A casa mais indesejada de Vila Nova de Muía
Foi noticiado na imprensa regional, por Manuel Cerqueira Alves, mais um dos belos assuntos de confrarias e “fabriqueiras” da nossa terra. Mas não confunda: não é o habitual comentador e “especialista” em eventos religiosos, Manuel Cerqueira Soares que escreve. Este também é Manuel Cerqueira, mas é Alves. Esclarecidas estas confusões, passemos ao assunto propriamente dito. Começa, no referido artigo noticioso, por nos ser contada a história de uma “casinha” na qual era em tempos do “antigamente” que “aos acompanhantes dos funerais se servia uma fatia de pão e um copo de vinho; e, aos homens que transportavam a urna, a mesma ementa mais o tradicional bacalhau frito.” Às gerações mais recentes, e às mais antigas que mais reflectem, poderá parecer caricato, mas acontecia mesmo! Hoje, esta casa, é, após restauro, e segundo palavras do escritor, “uma óptima Capela”. O problema é que, segundo as palavras do mesmo andam a “incutir na cabeça dos vilanovenses que a Capela mortuária era demasiado pequena e sem as mínimas condições.” E desta forma vive-se em Vila Nova de Muía a polémica de haver pessoas que não querem ir para a Capela mortuária, apesar da sua utilidade ser receber os mortos. É de facto hilariante, e o barqueiro está de pleno acordo com o autor do artigo. Tantas freguesias sem casa mortuária, e esta, que a tem, dá-se ao luxo de haver pessoas que não a querem usar. E é mesmo “darem-se ao luxo”, pois segundo palavras do próprio autor do artigo “a capela tem luxuosas casas de banho e tem trinta metros quadrados”. E acrescenta: “Será que quando as pessoas depositavam os seus familiares nas suas residências o faziam numa divisão com área superior a esta?”. Fica aqui o apelo ao povo desta freguesia para usarem uma Capela mortuária que muitas freguesias não têm, e ainda por cima espaçosa. Se não se convencem que é grande, vejam neste vídeo o que o grande espaço até permite fazer.

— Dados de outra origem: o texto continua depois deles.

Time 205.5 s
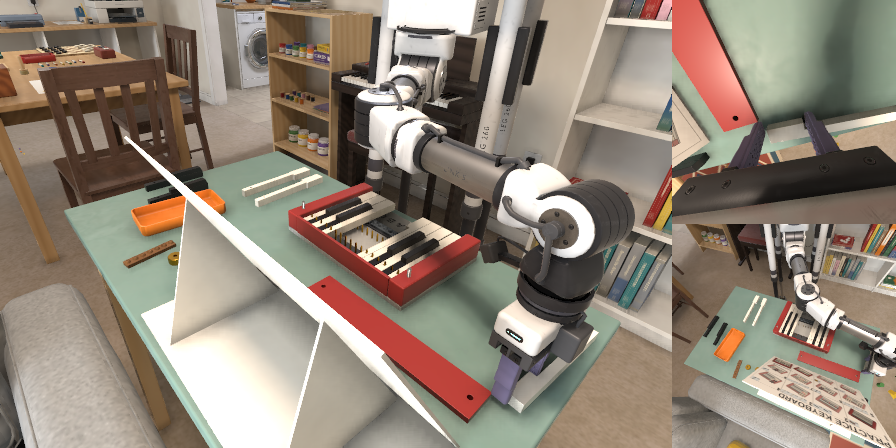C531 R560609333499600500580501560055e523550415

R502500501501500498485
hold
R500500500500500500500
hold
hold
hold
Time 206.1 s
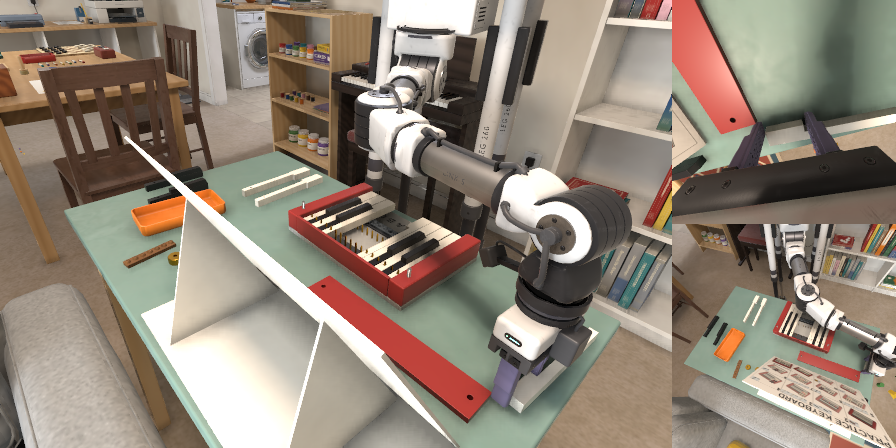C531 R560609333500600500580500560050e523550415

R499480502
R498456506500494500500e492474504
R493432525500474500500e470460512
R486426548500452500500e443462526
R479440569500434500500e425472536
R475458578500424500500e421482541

A morte é um assunto que ainda faz correr muita tinta nas discussões paroquianas. Desde os tempos em que se faziam manifestações complexas da complexidade da psicologia humana, como os “prantos” e as “comezainas” no funeral (com bacalhau!), até à actualidade como a do nosso concelho, em que se discutem as condições do lugar que recebe os “mortos”, e que ainda por cima não se têm eles próprios queixado das condições de recepção enquanto mortos (que é para eles que o lugar é destinado). Enfim, complexidades dos funerais do mundo religioso e interiorizado, nos quais há demasiadas preocupações com aparências, por vezes poucas com os mortos, e que no fim de contas muitos dos que comparecem aos funerais gostariam de acabar como antigamente: a petiscar e a conviver. Senão vejam o vídeo.
Dia 1 de Novembro - Dia de "floriados"
É no jornal “Notícias da Barca” que pudemos ler o melhor artigo escrito acerca do dia 1 de Novembro em toda a imprensa regional de Ponte da Barca. O seu autor é Manuel Silva Machado, e o seu título “Lidar com os Mortos”. Nele é descrita a forma “difícil” com que lidamos com os mortos, e por outro lado caricata. “(…) As conversas rápidas ou as trocas singelas de palavras com os outros que vieram à cerimónia (funeral), testemunham o ligeiro mal-estar que se instala sempre entre os vivos.” Com isto, o autor não quereria dizer, por outro lado, que “fica mal” não chorar durante um funeral, como se fazia antigamente com um dos hábitos mais macabros e vergonhosos do antigamente: o “pranto”, que predominava num mundo conservador e rural à imagem de Salazar. Significa sim que as pessoas escondem “a complexidade de afectos que entretinha com o morto.” Parece que há incómodo em viver perante a sociedade o que realmente cada um de nós sente acerca da morte e dos mortos que fizeram parte da nossa vida.
Todo o desfile de adereços das campas que se colocam nesse dia é algo “sem qualquer sentido”. Como este autor também diz, “O morto morreu, e nós que vamos caminhando no sentido de lhe ocupar o lugar, deixemos esses floriados e façamos com que uma simples lágrima furtiva desça pela face em sinal de dor.”
O que é mais triste, é que tenha de haver um “Dia do Morto”, como um dia de uma outra coisa qualquer, para que uma vez por ano haja pessoas que se lembrem dos mortos.